There is usually a compromise involved in backups. Taking backups more frequently usually means more impact to production applications. But you cannot restore a change that you have not backed up. It would be nice to be able to restore any document or database to any point in time, but the reality is that most organizations only do daily backups—usually full backups at the weekend and differential backups each day during the week. These backups contain only the finished state of each day's work, and restoring means losing up to a day's work. Would these businesses benefit from a backup that occurs several times every day? Maybe even several times every hour? The potential for data loss is so much lower if you can backup at will. But backups are a high impact activity, causing heavy disk loads and consuming lots of disk space. Or at least they are if you don't use SimpliVity's hyperconverged infrastructure.

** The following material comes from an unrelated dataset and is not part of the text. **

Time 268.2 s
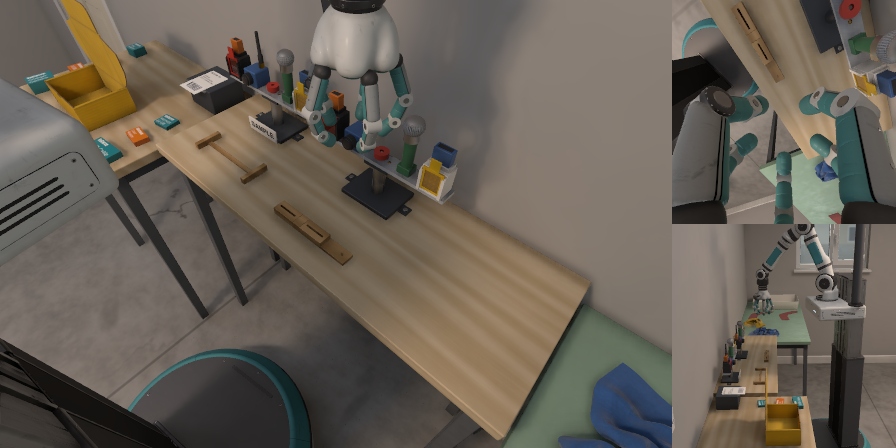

On the SimpliVity platform VM backups are near instantaneous—updating the recent task list in vCenter takes longer than the backup. There is no need for a VMware snapshot on the VM while the backup is taken, so there is no performance impact when the backup completes. There is also no change to the VM's write path through the SimpliVity platform when the backup is taken, so there is no change to the VM's storage performance during the backup or at any time later.

One of the key elements of SimpliVity's backup is the data efficiency of its deduplicated storage for running VMs. Using a purpose built PCIe card, SimpliVity deduplicates data as the VM writes to its disk. This deduplication happens to all VM data, and the data remains deduplicated as long as it is on the SimpliVity platform. Each VM is represented by a pointer into the SimpliVity deduplicated store. The instantaneous backups are made by copying the pointer. Neither the VM data nor the metadata needs to be copied, only the one top level pointer. With instant backups that do not impact performance, you can backup at any time.

The deduplicated store is also very efficient for storing lots of backups—typically, SimpliVity customers see 40:1 capacity savings. Only the new unique data created between each backup needs to be stored, rather than needing to keep every change. Each backup is a full logical copy with no precarious chaining of changes, as happens in incremental backup schemes. Naturally, storing more backups for more VMs will use more space, but with deduplication this increase is minimized. Deduplicated storage allows you to keep far more backups online and instantly available. SimpliVity's HyperGuarantee says that you will be able to restore a 1TB VM from backup in under a minute and that the backups will have at least 10:1 space efficiency.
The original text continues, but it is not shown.